Today most enterprises are making only limited use of cloud computing capabilities, delaying major switchovers until the measure of security enjoyed by dedicated in-house servers can be duplicated by virtualized servers, storage and applications in the clouds.
According to Gartner, over 60 percent of U.S. enterprises will be evaluating cloud-computing services over the next 18 months. Yet major deployments by IT to cloud computing facilities will be metered out in proportion to how secure clouds can be made in comparison to existing in-house servers.
"More comprehensive security capabilities is a prerequisite for getting organizations to adopt cloud-based services for more complex, business-sensitive, and demanding purposes," said Forrester Research in its latest report: Security and the Cloud.
A few requirements are obvious, such as data encryption (since storage space will be shared with other enterprises in the clouds). However, the "rules of the road" are far from obvious when considering how to develop the level of trust IT now enjoys for in-house servers that cannot be easily replicated in the clouds.
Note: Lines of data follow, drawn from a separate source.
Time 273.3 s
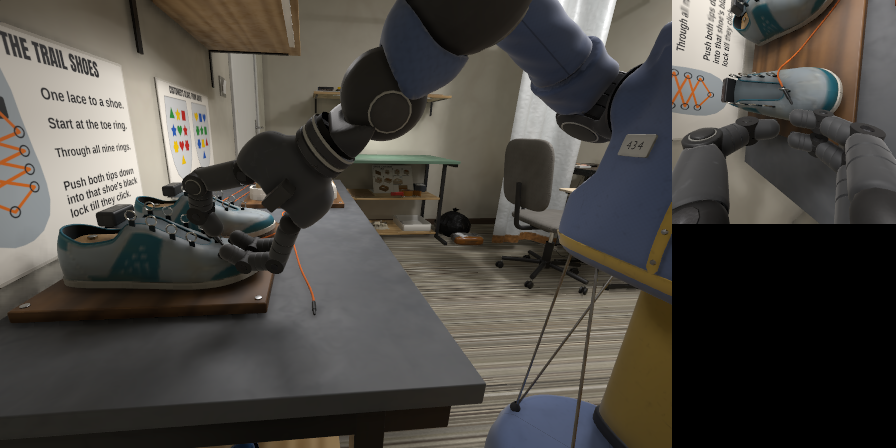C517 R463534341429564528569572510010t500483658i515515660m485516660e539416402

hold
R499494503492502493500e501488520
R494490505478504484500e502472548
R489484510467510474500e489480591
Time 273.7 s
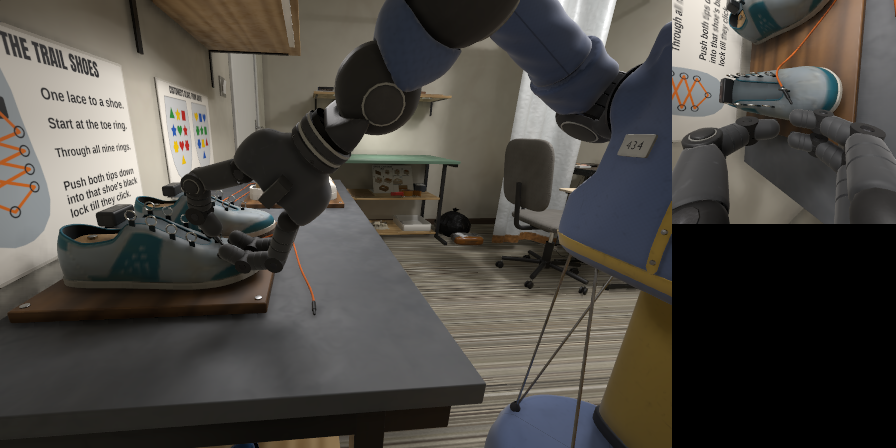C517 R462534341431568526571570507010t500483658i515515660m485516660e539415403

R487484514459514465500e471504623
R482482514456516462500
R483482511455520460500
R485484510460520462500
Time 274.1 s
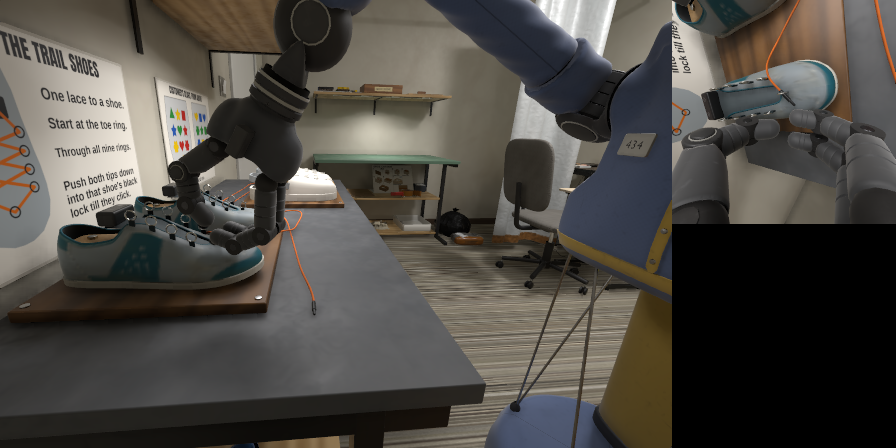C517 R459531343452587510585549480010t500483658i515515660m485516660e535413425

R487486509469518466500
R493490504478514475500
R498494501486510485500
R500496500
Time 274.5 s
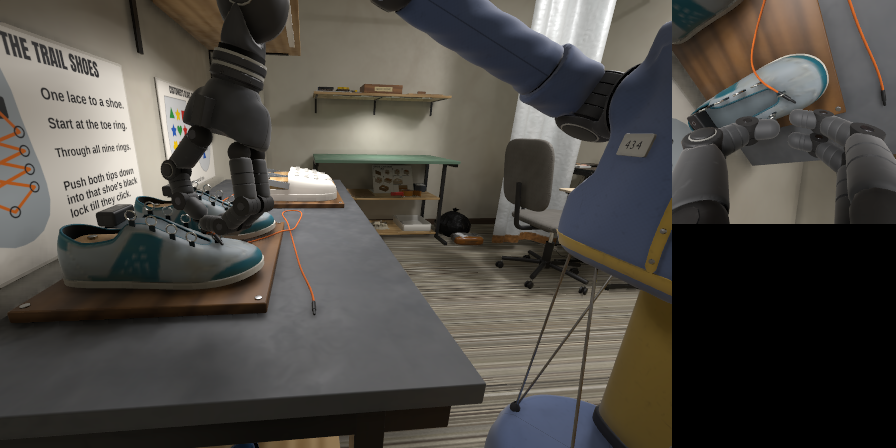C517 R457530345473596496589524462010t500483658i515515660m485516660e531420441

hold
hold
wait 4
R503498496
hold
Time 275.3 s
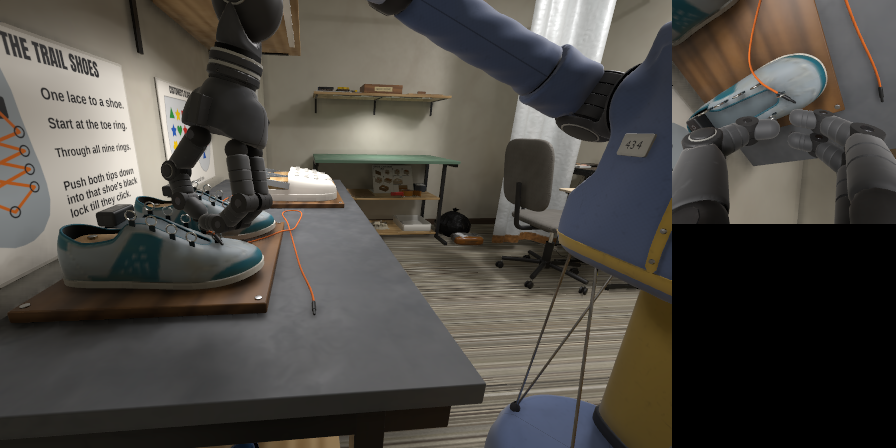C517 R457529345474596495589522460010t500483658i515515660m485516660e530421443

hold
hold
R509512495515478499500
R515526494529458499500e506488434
Cloud computing can distribute the secure-authentication, encryption and communications tasks that IT once centralized by in-house data centers.
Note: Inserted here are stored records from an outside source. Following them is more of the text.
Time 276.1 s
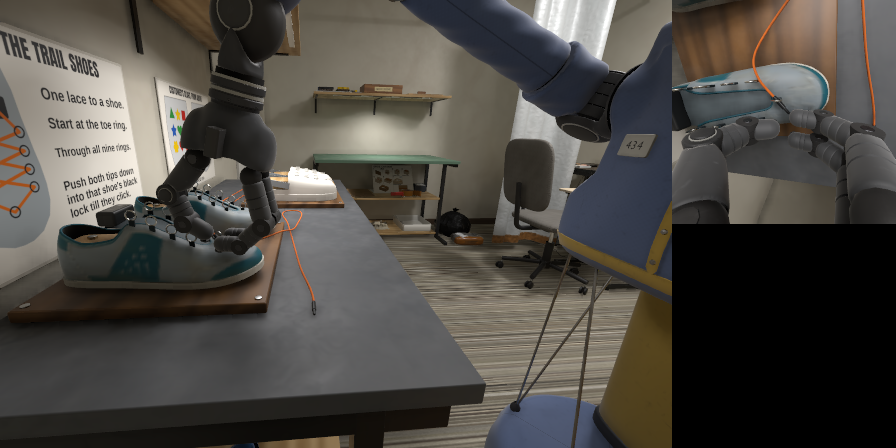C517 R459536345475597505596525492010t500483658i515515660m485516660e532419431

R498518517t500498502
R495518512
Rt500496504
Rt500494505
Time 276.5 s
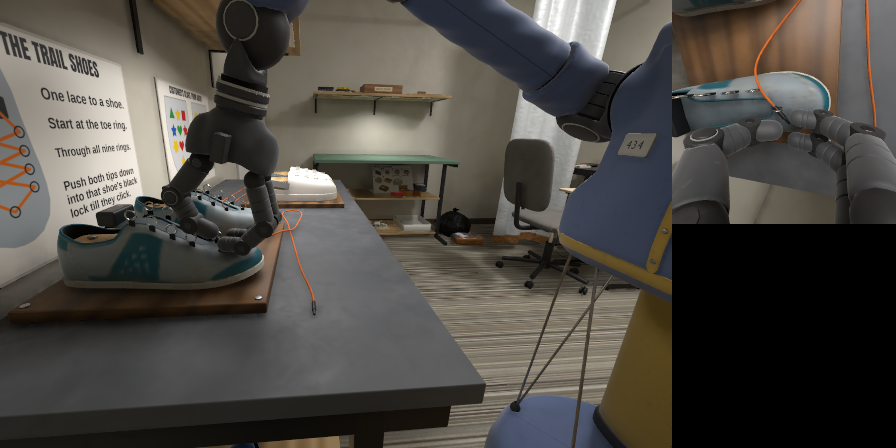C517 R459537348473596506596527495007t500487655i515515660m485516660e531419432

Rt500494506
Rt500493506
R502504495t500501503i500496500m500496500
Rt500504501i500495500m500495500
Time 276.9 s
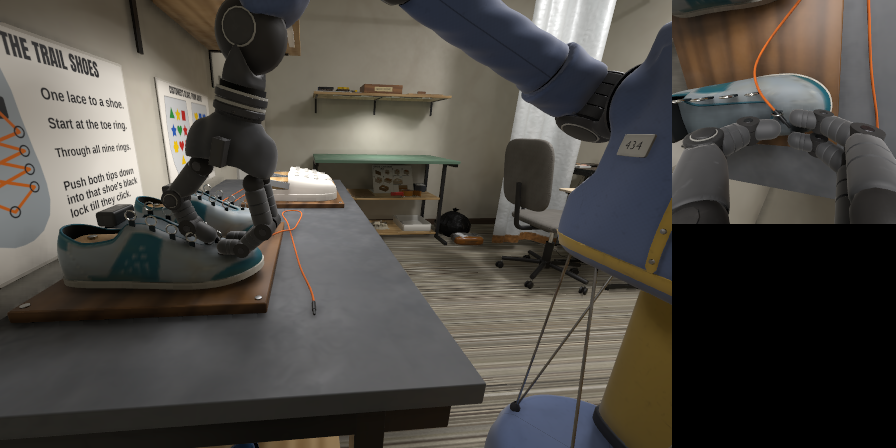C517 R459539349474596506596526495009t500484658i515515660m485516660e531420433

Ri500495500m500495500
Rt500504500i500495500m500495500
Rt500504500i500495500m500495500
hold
"Encryption is enjoying a resurgence because it's one of the fundamental ways of exerting ownership of your data—you can dictate the terms by which people access that information," said Dean Ocampo, Solutions Strategy director at SafeNet, which claims that over 80 percent of worldwide inter-bank financial transactions use its encryption algorithms.
"Security personnel are used to having a process for cash management, a process for personnel management and a process for auditing, but you can't control your processes in the clouds. You can't inspect the server logs. You can't control the firewall. All of those things are missing when you move to a cloud, making it extremely difficult for security professionals to control the whole food chain of information. Encryption is a way of reasserting that control."
Encryption is one essential component, but major cloud providers like Amazon are working with SafeNet to offer an integrated security solution that recovers most if not all of the control lost by moving to the clouds. Recently, Amazon's Elastic Compute Cloud (EC2) and Virtual Private Cloud (VPC) introduced the integration of SafeNet encryption for virtual storage and virtual servers. SafeNet's solution is also certified for both VMware and Xen hypervisors.
"When using cloud services, IT doesn't own the switch fabric, it doesn't employ the personnel that manage the switch fabric, it doesn't own the servers, but the framework is the same—the trust just needs to be built into the enterprise's cloud computing fabric," said Ocampo.
What SafeNet calls its "Trusted Cloud Fabric" supports traditional data centers, private clouds, public clouds and hybrid cloud infrastructures.